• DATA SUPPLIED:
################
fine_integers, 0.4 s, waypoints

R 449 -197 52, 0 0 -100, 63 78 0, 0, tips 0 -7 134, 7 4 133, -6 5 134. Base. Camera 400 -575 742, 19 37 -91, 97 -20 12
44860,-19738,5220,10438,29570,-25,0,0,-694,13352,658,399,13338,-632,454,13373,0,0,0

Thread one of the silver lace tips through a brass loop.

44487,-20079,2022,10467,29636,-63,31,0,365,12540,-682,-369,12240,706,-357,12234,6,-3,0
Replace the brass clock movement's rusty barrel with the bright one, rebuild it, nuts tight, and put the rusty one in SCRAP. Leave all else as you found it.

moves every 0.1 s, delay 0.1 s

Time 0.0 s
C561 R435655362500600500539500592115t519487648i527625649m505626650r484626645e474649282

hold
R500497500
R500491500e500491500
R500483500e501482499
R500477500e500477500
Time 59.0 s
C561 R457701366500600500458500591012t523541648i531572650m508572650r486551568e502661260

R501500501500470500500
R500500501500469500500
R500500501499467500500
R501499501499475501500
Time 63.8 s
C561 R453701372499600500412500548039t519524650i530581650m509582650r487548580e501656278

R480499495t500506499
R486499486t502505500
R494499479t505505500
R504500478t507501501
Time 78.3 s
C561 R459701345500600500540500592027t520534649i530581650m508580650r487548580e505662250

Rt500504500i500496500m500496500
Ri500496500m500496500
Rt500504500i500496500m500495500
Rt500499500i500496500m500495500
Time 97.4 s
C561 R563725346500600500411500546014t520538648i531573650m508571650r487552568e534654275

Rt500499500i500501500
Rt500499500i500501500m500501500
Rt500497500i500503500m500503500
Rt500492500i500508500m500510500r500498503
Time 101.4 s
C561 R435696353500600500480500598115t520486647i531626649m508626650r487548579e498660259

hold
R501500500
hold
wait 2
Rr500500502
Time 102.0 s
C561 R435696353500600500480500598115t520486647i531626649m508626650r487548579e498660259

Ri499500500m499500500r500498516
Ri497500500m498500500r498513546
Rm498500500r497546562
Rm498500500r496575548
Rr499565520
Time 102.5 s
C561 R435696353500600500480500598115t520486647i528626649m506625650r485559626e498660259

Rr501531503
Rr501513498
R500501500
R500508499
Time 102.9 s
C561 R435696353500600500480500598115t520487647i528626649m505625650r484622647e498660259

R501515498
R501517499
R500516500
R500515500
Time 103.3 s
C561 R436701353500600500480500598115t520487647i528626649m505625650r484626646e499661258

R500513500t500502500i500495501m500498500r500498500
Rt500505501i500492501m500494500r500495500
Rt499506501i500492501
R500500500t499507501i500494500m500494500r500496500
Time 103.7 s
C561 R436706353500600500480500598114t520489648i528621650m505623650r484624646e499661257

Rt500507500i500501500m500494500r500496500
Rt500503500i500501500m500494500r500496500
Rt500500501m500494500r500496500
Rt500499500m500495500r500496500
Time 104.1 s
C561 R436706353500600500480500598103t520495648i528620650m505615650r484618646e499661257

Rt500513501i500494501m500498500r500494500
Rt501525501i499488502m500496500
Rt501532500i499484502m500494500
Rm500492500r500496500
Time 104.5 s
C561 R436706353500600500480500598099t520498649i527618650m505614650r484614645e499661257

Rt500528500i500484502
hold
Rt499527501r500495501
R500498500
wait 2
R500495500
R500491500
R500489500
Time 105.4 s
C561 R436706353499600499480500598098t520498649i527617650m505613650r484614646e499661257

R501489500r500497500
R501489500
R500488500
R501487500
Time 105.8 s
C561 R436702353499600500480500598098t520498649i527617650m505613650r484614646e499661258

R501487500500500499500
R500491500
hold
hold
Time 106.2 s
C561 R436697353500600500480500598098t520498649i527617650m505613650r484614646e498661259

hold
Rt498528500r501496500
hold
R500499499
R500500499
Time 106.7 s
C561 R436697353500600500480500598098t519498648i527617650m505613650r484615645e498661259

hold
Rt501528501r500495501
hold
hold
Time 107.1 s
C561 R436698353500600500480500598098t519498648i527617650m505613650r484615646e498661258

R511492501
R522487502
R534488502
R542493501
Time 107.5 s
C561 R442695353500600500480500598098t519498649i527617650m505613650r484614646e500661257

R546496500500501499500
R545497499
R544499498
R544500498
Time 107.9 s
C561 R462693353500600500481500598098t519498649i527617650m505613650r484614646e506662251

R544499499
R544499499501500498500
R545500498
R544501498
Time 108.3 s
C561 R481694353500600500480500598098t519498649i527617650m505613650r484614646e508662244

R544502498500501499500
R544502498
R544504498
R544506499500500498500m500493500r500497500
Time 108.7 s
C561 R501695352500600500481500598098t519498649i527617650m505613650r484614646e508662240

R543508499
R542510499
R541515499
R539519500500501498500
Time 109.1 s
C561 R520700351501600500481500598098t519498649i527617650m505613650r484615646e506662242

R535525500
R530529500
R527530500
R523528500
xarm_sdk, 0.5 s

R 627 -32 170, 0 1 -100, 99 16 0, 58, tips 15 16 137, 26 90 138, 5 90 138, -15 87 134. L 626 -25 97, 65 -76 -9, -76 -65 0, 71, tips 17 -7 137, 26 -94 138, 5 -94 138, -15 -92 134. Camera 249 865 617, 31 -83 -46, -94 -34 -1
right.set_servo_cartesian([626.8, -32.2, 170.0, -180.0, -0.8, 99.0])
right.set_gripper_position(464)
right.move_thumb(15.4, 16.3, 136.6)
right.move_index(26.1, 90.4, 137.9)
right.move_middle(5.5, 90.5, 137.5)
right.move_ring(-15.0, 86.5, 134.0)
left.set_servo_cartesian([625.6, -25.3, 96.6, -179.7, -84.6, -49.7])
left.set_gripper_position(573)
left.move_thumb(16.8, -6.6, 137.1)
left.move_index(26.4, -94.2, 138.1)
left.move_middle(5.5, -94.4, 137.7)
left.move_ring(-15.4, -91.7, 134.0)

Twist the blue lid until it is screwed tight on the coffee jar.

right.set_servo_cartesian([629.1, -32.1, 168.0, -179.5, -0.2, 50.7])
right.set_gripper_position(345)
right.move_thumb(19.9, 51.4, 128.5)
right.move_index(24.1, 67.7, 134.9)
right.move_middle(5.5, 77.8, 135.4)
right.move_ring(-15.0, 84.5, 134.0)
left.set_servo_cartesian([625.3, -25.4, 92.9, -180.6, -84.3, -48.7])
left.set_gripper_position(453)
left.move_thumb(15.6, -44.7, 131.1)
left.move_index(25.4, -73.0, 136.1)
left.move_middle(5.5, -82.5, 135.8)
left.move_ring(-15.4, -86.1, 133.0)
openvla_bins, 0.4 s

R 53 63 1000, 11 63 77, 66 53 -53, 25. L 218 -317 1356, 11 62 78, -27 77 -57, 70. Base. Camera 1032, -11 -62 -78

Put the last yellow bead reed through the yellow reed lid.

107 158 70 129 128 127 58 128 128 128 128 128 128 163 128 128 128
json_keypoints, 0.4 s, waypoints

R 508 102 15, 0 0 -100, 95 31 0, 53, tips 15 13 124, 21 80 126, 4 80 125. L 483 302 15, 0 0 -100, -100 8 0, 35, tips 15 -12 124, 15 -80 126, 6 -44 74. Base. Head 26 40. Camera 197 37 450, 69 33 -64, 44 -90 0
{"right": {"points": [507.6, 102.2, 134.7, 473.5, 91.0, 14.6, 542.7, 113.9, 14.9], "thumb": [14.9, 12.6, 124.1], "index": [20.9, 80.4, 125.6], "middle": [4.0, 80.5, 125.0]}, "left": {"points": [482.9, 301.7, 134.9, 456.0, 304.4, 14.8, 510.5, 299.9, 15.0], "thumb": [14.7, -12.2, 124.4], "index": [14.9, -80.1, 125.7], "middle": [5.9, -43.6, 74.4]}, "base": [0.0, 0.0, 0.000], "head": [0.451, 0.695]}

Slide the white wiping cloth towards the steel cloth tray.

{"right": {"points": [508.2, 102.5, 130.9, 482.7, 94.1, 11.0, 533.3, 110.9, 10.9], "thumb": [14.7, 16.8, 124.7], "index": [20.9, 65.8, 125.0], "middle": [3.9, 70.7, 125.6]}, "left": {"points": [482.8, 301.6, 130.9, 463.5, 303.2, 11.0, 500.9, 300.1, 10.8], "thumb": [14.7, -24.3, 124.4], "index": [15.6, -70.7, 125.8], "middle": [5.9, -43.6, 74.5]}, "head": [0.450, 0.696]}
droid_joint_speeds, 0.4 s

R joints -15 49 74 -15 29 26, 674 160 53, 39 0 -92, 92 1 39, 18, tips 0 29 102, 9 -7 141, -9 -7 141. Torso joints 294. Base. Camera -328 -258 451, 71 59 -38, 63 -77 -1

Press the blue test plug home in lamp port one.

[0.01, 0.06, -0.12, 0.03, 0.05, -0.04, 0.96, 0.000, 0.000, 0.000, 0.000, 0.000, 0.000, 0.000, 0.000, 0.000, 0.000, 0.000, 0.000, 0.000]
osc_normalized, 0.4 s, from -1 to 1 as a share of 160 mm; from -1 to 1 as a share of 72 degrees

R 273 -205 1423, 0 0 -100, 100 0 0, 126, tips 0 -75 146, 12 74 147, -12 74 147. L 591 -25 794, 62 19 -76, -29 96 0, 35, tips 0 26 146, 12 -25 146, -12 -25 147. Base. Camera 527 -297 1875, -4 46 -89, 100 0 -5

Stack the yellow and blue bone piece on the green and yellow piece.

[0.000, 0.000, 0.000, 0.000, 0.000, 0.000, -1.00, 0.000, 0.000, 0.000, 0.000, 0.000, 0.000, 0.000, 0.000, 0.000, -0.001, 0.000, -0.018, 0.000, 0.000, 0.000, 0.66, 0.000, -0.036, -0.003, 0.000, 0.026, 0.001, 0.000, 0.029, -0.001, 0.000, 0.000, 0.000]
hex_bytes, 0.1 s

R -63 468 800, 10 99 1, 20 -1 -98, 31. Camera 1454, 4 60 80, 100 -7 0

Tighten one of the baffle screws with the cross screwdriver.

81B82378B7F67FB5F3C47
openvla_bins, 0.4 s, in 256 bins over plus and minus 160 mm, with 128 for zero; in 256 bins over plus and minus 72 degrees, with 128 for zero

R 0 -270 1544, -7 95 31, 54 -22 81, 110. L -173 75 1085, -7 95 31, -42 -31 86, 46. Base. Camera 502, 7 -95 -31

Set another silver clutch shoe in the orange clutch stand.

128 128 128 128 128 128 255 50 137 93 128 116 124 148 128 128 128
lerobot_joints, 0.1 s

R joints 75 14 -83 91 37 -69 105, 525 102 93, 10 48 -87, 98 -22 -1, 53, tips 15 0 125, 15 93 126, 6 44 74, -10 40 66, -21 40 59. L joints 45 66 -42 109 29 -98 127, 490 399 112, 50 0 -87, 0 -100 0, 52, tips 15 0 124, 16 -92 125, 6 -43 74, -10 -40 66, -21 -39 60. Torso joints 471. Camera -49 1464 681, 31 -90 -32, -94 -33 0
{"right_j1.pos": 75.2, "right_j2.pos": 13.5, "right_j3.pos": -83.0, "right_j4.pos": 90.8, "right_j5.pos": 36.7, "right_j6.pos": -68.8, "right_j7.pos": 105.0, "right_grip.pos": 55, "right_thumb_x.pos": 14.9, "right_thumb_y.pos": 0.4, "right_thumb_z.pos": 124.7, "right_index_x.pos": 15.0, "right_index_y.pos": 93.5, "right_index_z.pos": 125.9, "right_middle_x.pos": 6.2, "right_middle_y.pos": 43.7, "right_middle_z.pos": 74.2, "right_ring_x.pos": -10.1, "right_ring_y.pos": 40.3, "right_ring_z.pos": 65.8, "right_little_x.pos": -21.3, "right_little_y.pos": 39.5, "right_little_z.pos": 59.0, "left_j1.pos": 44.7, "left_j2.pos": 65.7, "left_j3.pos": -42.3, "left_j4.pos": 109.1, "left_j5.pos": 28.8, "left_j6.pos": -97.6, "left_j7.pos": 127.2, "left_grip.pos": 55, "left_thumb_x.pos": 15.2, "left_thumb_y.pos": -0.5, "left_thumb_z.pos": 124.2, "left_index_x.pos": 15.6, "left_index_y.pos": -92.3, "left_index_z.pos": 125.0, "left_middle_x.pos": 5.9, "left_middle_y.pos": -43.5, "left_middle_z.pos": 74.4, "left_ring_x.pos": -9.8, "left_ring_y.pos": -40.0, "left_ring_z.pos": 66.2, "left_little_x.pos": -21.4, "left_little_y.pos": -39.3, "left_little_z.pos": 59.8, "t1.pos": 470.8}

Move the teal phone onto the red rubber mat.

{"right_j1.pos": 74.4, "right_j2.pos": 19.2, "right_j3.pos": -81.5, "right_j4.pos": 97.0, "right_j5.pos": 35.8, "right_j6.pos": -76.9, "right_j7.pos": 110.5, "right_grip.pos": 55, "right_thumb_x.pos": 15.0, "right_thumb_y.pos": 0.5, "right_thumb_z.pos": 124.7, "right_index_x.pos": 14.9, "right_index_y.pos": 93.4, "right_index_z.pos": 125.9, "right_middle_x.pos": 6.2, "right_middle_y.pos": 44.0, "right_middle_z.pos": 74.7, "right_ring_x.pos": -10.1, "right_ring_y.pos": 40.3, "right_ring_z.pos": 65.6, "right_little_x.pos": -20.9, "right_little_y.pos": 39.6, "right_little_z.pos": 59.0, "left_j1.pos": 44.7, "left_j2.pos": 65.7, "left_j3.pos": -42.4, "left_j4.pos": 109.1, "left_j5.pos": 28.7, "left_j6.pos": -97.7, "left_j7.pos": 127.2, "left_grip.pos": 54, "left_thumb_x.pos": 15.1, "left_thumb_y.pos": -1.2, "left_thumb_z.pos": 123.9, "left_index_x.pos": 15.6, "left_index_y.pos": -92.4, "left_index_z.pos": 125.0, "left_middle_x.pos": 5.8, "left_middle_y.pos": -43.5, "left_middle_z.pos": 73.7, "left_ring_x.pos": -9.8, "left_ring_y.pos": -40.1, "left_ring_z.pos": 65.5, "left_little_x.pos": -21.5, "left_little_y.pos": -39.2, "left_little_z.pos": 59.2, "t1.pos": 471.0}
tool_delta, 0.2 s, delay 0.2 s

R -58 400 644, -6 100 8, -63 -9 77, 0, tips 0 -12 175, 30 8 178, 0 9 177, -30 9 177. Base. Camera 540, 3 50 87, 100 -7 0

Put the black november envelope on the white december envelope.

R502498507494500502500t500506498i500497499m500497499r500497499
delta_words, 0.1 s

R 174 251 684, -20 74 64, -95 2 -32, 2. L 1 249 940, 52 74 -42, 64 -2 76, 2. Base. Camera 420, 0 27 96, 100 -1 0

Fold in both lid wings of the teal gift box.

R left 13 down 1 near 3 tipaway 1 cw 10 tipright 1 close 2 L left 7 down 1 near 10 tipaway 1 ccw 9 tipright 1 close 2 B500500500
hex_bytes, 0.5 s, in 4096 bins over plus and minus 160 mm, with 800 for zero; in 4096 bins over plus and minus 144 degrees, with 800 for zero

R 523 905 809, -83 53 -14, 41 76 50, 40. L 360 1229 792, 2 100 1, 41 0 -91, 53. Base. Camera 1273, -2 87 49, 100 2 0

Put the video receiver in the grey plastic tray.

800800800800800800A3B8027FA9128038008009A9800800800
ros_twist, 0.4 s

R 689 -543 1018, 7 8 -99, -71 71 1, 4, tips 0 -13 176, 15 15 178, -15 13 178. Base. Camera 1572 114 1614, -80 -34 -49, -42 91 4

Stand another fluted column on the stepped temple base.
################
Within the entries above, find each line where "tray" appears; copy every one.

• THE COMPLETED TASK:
Slide the white wiping cloth towards the steel cloth tray.
Put the video receiver in the grey plastic tray.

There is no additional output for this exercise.